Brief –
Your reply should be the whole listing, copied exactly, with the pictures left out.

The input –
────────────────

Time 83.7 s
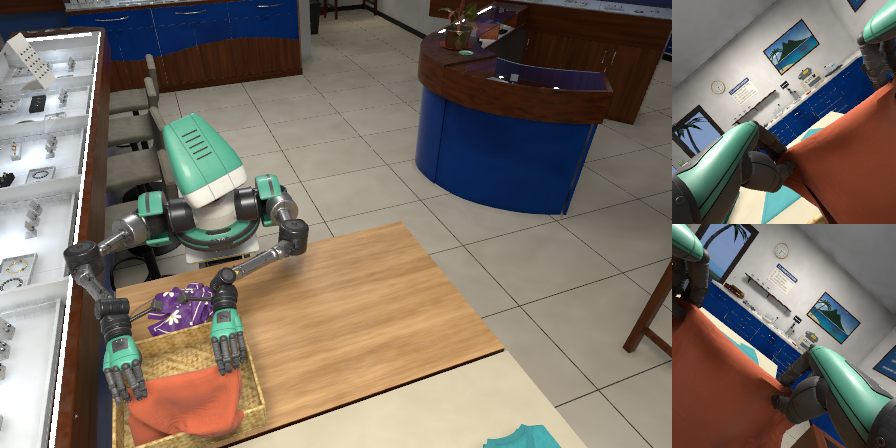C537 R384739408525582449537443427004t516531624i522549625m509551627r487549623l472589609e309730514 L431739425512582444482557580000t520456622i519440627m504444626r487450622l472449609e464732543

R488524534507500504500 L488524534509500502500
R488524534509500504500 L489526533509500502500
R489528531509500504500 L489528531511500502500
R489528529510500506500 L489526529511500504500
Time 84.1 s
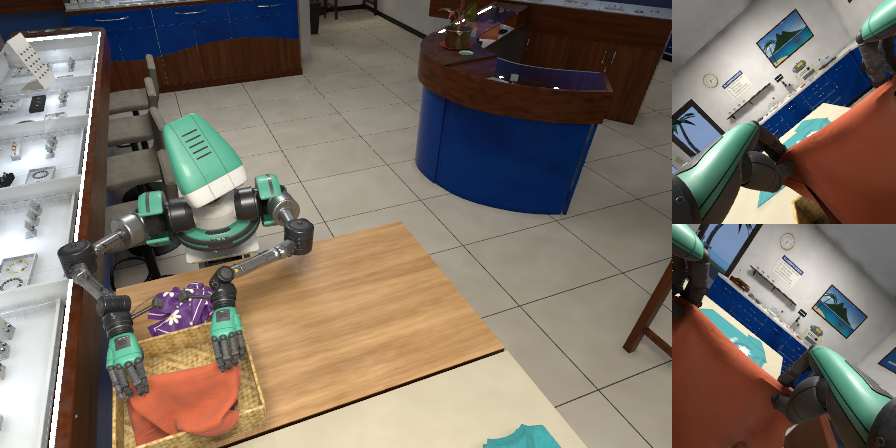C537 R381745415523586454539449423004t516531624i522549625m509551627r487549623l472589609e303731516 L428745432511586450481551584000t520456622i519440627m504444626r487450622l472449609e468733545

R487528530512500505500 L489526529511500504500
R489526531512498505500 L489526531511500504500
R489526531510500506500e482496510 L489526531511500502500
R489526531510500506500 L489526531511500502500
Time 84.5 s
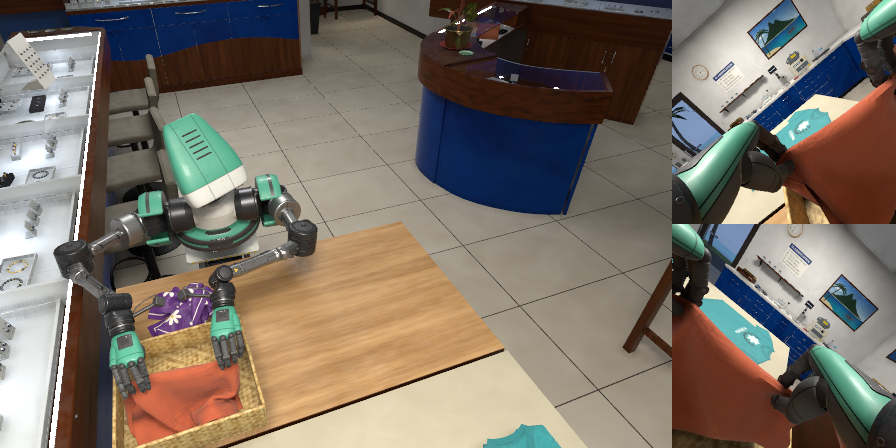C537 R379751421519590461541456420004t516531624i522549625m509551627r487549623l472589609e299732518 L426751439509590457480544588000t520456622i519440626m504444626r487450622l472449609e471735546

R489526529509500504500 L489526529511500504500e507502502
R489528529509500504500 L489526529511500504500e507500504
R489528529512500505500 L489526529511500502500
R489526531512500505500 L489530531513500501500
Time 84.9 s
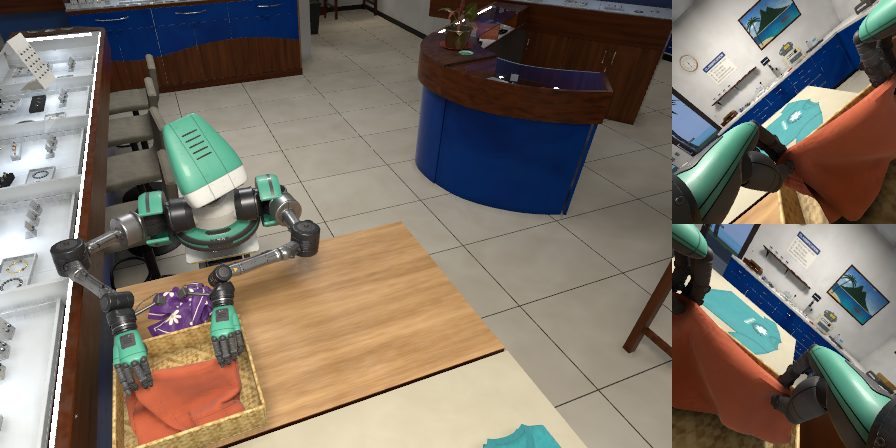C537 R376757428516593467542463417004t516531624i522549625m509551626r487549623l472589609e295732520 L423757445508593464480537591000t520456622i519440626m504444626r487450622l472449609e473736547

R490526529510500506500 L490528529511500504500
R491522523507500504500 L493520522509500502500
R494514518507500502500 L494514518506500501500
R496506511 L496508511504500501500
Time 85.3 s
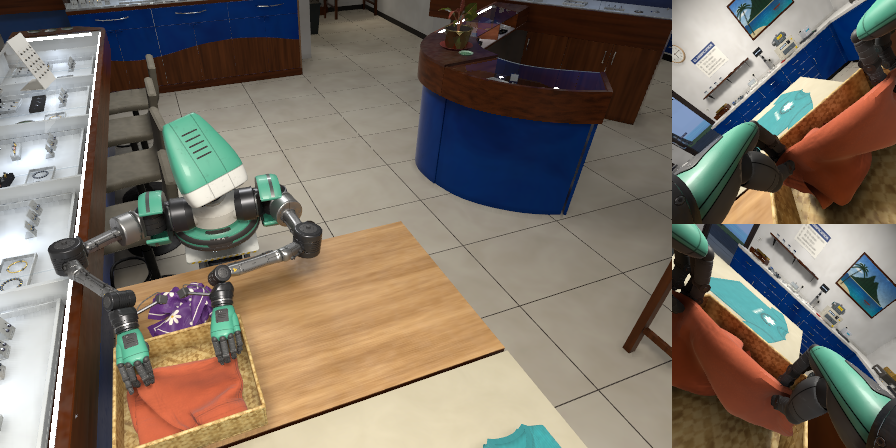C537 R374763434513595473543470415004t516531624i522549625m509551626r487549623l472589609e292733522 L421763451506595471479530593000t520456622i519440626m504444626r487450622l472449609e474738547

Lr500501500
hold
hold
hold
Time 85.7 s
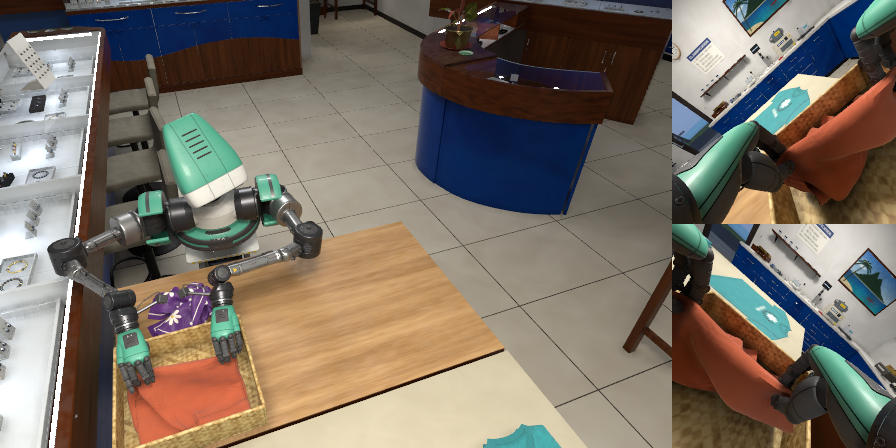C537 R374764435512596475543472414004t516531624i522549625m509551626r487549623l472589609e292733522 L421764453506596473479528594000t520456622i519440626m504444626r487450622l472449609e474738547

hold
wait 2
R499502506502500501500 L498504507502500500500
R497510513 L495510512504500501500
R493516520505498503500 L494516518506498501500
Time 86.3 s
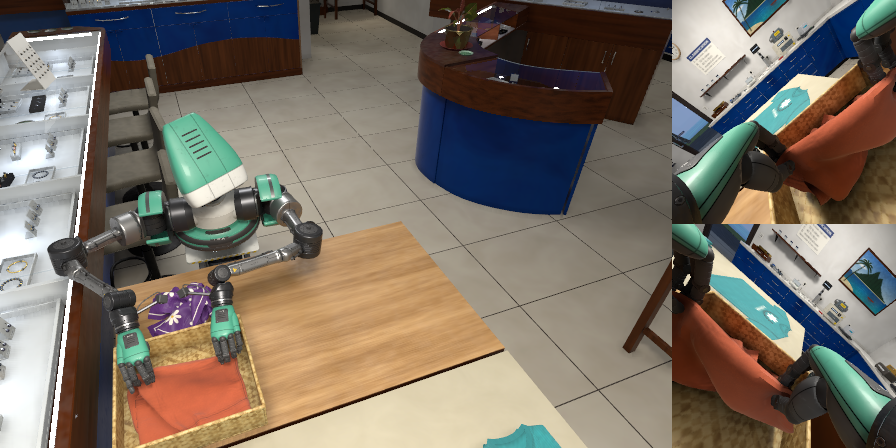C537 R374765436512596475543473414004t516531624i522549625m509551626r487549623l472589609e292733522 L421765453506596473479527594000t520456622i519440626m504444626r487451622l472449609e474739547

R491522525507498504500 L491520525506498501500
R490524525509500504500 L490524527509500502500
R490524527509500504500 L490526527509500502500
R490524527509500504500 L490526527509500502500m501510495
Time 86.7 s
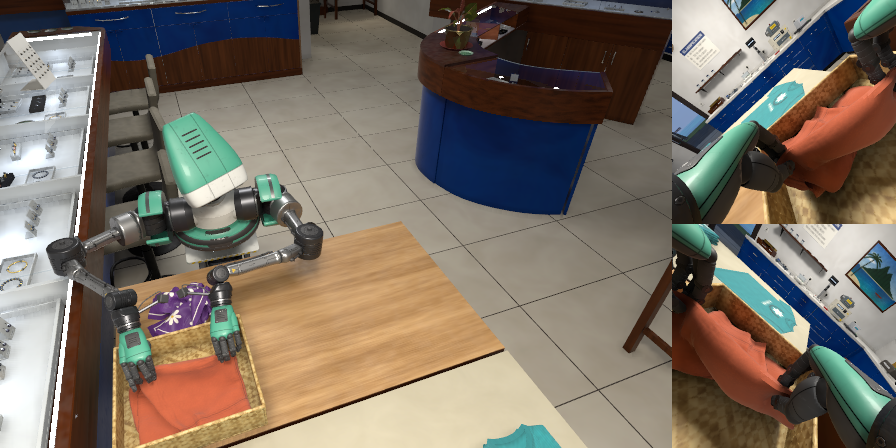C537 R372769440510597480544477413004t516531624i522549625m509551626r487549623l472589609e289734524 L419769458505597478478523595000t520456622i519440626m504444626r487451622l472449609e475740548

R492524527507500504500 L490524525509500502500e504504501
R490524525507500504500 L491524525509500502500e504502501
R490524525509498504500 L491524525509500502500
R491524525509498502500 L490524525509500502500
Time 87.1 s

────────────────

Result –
Time 83.7 s
C537 R384739408525582449537443427004t516531624i522549625m509551627r487549623l472589609e309730514 L431739425512582444482557580000t520456622i519440627m504444626r487450622l472449609e464732543

R488524534507500504500 L488524534509500502500
R488524534509500504500 L489526533509500502500
R489528531509500504500 L489528531511500502500
R489528529510500506500 L489526529511500504500
Time 84.1 s
C537 R381745415523586454539449423004t516531624i522549625m509551627r487549623l472589609e303731516 L428745432511586450481551584000t520456622i519440627m504444626r487450622l472449609e468733545

R487528530512500505500 L489526529511500504500
R489526531512498505500 L489526531511500504500
R489526531510500506500e482496510 L489526531511500502500
R489526531510500506500 L489526531511500502500
Time 84.5 s
C537 R379751421519590461541456420004t516531624i522549625m509551627r487549623l472589609e299732518 L426751439509590457480544588000t520456622i519440626m504444626r487450622l472449609e471735546

R489526529509500504500 L489526529511500504500e507502502
R489528529509500504500 L489526529511500504500e507500504
R489528529512500505500 L489526529511500502500
R489526531512500505500 L489530531513500501500
Time 84.9 s
C537 R376757428516593467542463417004t516531624i522549625m509551626r487549623l472589609e295732520 L423757445508593464480537591000t520456622i519440626m504444626r487450622l472449609e473736547

R490526529510500506500 L490528529511500504500
R491522523507500504500 L493520522509500502500
R494514518507500502500 L494514518506500501500
R496506511 L496508511504500501500
Time 85.3 s
C537 R374763434513595473543470415004t516531624i522549625m509551626r487549623l472589609e292733522 L421763451506595471479530593000t520456622i519440626m504444626r487450622l472449609e474738547

Lr500501500
hold
hold
hold
Time 85.7 s
C537 R374764435512596475543472414004t516531624i522549625m509551626r487549623l472589609e292733522 L421764453506596473479528594000t520456622i519440626m504444626r487450622l472449609e474738547

hold
wait 2
R499502506502500501500 L498504507502500500500
R497510513 L495510512504500501500
R493516520505498503500 L494516518506498501500
Time 86.3 s
C537 R374765436512596475543473414004t516531624i522549625m509551626r487549623l472589609e292733522 L421765453506596473479527594000t520456622i519440626m504444626r487451622l472449609e474739547

R491522525507498504500 L491520525506498501500
R490524525509500504500 L490524527509500502500
R490524527509500504500 L490526527509500502500
R490524527509500504500 L490526527509500502500m501510495
Time 86.7 s
C537 R372769440510597480544477413004t516531624i522549625m509551626r487549623l472589609e289734524 L419769458505597478478523595000t520456622i519440626m504444626r487451622l472449609e475740548

R492524527507500504500 L490524525509500502500e504504501
R490524525507500504500 L491524525509500502500e504502501
R490524525509498504500 L491524525509500502500
R491524525509498502500 L490524525509500502500
Time 87.1 s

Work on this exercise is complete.